As Monkeypox spreads throughout countries across the globe, LGBTQ+ and African activists have united to demand a change to the disease's name.
Experts are calling the term "Monkeypox" racist, as it disparages the continent of Africa where the disease originated, linking it to primates. While the infection was originally discovered in monkeys, it has infected over 46,700 humans since its first discovered case in 1970, the LA Times reports.
The first two major strains of Monkeypox were referred to as the Congo Basin clade and the West African clade. Scientists internationally called for the labels to change, stating it was "not only inaccurate but is also discriminatory and stigmatizing.” The World Health Organization then renamed the groups Clade I and Clade II, respectively.
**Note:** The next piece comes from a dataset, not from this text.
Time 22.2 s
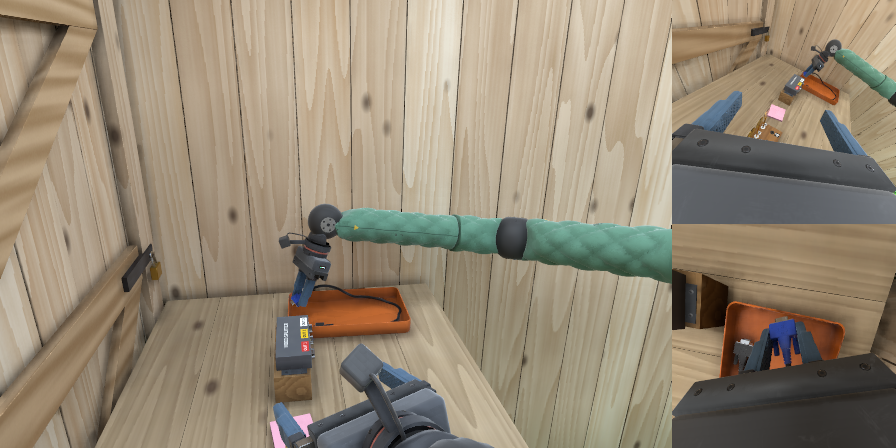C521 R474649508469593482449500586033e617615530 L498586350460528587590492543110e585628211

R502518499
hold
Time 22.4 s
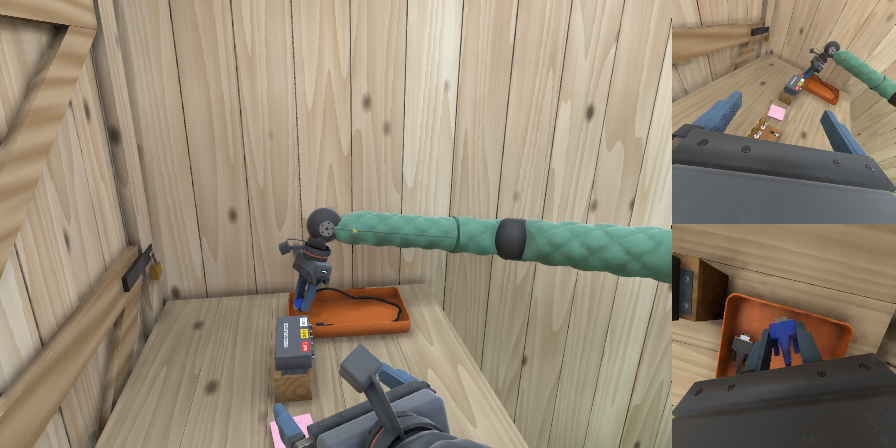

Officials also agree that having an animal in the name of a disease can stigmatize those who become infected, in this case, primarily men of the LGBTQ+ community. Some worry that infected individuals will not seek treatment because of the negative connotations.
Dr. Keiji Fukuda, former assistant director at the WHO, argues that names such as “swine flu” have had “unintended negative impacts by stigmatizing certain communities or economic sectors." In fact, after the outbreak of swine flu in 2009, the pork industry suffered major losses. Recently, monkeys have been slaughtered in Brazil due to fear of the virus.
“We’ve seen certain disease names provoke a backlash against members of particular religious or ethnic communities, create unjustified barriers to travel, commerce and trade, and trigger needless slaughtering of food animals," Fukuda shares. "This can have serious consequences for people’s lives and livelihoods.”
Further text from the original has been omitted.